她听到他呼吸一瞬变得紊乱,脸颊绯红,不明白这和养狗有什么关系。
她喜欢小动物,却没有养过,猫咖和狗咖倒是偶尔会陪着庄晗景去。
“一句话里鸩酒和甜枣并存,我看你挺懂如何训狗的。”谢辞序眸色黯下,意犹未尽地再度吻上去,他都快被她气得口不择言了,忍不住想,刚才就不该对她温柔怜惜。
反正她也不喜欢柔情蜜意的。
岑稚许颤着身子攀上他的腰腹,明知她已经到顶,他仍旧不知疲倦地往里探。
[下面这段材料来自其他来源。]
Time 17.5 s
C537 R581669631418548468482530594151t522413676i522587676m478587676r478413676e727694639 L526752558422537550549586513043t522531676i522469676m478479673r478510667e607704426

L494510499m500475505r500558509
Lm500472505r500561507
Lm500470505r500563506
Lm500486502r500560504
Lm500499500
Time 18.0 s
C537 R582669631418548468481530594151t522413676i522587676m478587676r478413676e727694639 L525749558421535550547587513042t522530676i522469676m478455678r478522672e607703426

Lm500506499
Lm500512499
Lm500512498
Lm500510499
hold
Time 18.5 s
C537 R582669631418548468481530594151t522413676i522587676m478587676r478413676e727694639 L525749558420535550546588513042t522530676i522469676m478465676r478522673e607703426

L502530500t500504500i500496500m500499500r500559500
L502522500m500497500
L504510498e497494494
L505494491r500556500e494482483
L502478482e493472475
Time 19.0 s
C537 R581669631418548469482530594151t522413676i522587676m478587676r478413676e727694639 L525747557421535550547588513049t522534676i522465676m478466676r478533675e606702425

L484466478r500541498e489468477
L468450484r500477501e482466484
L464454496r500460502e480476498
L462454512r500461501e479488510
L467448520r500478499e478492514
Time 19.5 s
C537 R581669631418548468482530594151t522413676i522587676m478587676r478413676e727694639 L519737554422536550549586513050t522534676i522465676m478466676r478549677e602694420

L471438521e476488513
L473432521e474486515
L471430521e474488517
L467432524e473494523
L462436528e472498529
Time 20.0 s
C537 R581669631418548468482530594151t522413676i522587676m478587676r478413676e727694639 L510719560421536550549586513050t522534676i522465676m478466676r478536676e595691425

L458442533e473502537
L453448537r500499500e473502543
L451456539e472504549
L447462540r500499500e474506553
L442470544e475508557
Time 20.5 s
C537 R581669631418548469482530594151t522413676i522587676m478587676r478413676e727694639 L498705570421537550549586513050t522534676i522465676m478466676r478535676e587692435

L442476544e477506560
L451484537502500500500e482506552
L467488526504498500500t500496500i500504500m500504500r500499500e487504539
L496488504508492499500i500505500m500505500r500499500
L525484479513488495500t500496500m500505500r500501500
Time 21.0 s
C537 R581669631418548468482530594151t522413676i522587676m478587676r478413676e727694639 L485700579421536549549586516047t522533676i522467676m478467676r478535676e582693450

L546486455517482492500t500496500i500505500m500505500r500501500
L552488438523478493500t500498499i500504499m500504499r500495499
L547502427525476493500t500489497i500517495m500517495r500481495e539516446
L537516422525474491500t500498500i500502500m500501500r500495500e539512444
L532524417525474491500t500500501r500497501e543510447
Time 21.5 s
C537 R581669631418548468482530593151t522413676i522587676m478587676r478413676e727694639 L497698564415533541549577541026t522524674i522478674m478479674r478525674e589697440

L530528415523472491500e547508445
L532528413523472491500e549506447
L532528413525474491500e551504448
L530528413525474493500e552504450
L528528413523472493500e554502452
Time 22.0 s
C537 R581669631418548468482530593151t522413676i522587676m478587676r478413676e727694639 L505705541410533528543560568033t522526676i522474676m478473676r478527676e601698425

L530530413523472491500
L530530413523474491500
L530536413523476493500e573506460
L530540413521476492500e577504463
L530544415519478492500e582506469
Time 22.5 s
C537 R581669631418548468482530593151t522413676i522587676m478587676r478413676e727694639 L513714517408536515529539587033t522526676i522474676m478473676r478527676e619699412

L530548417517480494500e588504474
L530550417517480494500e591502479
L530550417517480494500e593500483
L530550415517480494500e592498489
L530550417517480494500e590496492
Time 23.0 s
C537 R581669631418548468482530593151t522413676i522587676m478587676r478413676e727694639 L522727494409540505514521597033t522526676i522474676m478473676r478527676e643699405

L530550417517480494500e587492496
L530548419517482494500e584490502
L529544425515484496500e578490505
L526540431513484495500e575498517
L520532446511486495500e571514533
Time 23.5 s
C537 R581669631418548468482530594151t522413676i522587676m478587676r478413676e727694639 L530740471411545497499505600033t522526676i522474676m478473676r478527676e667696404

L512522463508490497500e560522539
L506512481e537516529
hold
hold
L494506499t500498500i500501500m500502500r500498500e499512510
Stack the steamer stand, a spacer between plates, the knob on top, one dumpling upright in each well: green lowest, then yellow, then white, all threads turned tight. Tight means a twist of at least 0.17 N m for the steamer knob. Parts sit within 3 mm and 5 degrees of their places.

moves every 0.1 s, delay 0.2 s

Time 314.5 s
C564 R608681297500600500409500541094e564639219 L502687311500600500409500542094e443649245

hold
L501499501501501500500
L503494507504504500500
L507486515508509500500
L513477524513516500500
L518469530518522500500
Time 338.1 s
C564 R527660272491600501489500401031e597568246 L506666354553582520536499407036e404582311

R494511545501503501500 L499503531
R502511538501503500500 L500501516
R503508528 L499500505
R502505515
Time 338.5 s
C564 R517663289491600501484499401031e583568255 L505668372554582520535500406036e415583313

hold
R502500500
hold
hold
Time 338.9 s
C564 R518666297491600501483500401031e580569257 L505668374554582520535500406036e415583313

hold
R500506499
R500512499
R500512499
早知道他不是那种会听她喊停的性子,她也没抱多大希望,可惜她浑身的支点都由他掌控着,根本没办法借力踹他。
就连咬他也无济于事,血痕沿着皮肤窜上来,没一会就变成乌紫的印记。
“出去!”她忍无可忍,险些在这极致中失去语言组织能力。
“谢辞序!”
“谢辞序,你给我滚出去。”
“可是我还没进去。”谢辞序灼热的目光紧锁着她,流畅锋棱的下颔线条逆着光,微磁的声线让人酥了半边身子。
曲解她的话就算了,连字句都咬住不放。他当然没进去,此刻正嚣张跋扈地撑起一道暗影,在她曲起的小腿腹上留下不容忽视的温度。
她的眼皮蓦地跳了一下,目光被那晃动的碎光吸引,既然他使坏,就别怪她更过分。岑稚许咬着牙,忍住颤栗过后的余韵,将他垂挂在西裤裤缝的链条取下来,在他低沉闷哼声中,飞速解开纽扣,勾着指尖将那冷灰色的布料往下拽。
虽说之前已经看过,但直视那赤红狰狞缠绕的筋脉时,还是不免为此而感到震撼。